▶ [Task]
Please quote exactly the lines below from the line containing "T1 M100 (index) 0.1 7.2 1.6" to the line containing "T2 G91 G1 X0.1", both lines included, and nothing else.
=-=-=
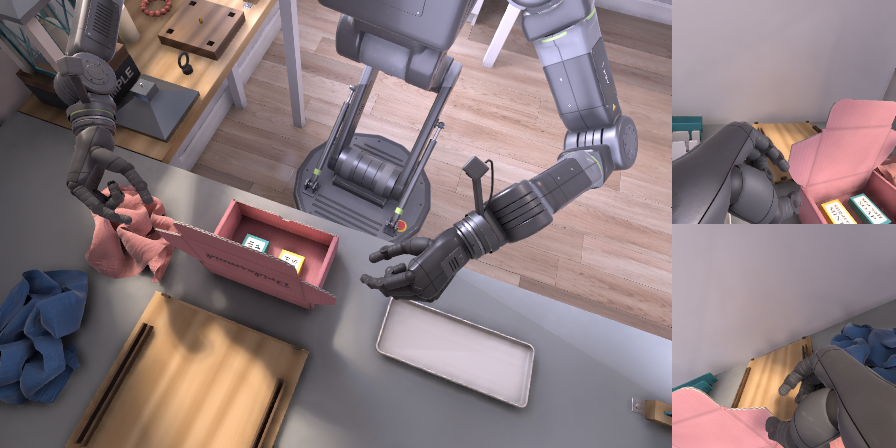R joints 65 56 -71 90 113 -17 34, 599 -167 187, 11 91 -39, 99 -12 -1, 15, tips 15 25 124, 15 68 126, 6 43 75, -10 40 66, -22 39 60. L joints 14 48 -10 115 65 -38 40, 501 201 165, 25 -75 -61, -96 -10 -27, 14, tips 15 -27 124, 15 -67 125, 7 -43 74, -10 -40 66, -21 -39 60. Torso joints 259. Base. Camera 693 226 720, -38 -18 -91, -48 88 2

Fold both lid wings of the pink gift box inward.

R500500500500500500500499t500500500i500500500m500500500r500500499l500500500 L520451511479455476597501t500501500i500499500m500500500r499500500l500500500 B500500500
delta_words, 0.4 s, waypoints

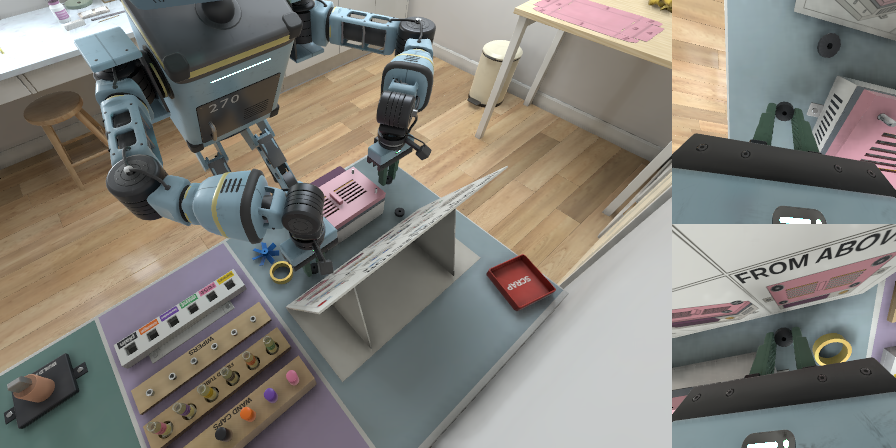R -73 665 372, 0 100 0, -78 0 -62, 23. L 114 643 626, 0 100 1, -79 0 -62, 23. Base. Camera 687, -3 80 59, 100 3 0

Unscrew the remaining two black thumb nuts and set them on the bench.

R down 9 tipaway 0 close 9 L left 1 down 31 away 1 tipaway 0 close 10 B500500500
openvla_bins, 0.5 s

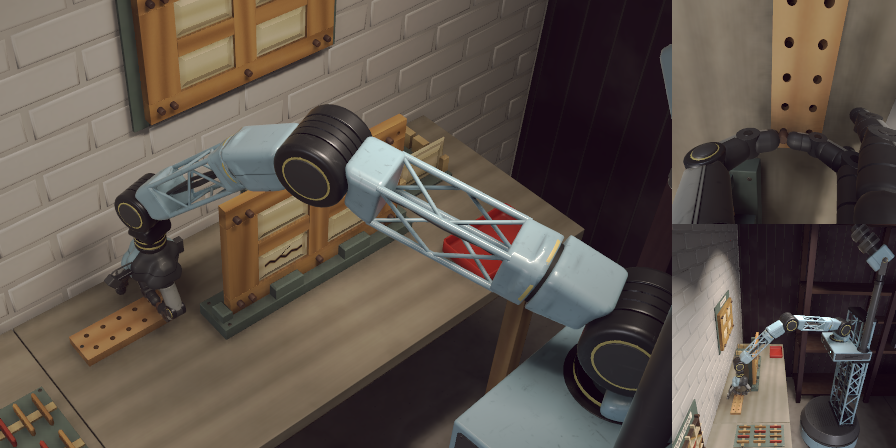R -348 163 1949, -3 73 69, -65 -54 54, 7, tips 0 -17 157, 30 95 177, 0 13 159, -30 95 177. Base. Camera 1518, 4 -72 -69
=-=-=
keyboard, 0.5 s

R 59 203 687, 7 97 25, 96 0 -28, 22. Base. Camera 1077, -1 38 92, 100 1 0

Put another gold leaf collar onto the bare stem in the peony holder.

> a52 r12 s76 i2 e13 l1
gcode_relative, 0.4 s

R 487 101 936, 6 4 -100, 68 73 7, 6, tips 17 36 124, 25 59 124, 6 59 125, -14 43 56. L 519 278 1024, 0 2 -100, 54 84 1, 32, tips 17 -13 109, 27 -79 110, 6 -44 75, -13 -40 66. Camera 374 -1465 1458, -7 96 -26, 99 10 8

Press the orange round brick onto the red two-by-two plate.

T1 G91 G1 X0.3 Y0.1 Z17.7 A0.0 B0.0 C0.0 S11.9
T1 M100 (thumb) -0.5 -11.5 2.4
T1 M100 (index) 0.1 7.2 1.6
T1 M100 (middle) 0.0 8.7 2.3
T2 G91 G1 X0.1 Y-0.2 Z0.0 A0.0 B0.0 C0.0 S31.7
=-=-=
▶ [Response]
T1 M100 (index) 0.1 7.2 1.6
T1 M100 (middle) 0.0 8.7 2.3
T2 G91 G1 X0.1 Y-0.2 Z0.0 A0.0 B0.0 C0.0 S31.7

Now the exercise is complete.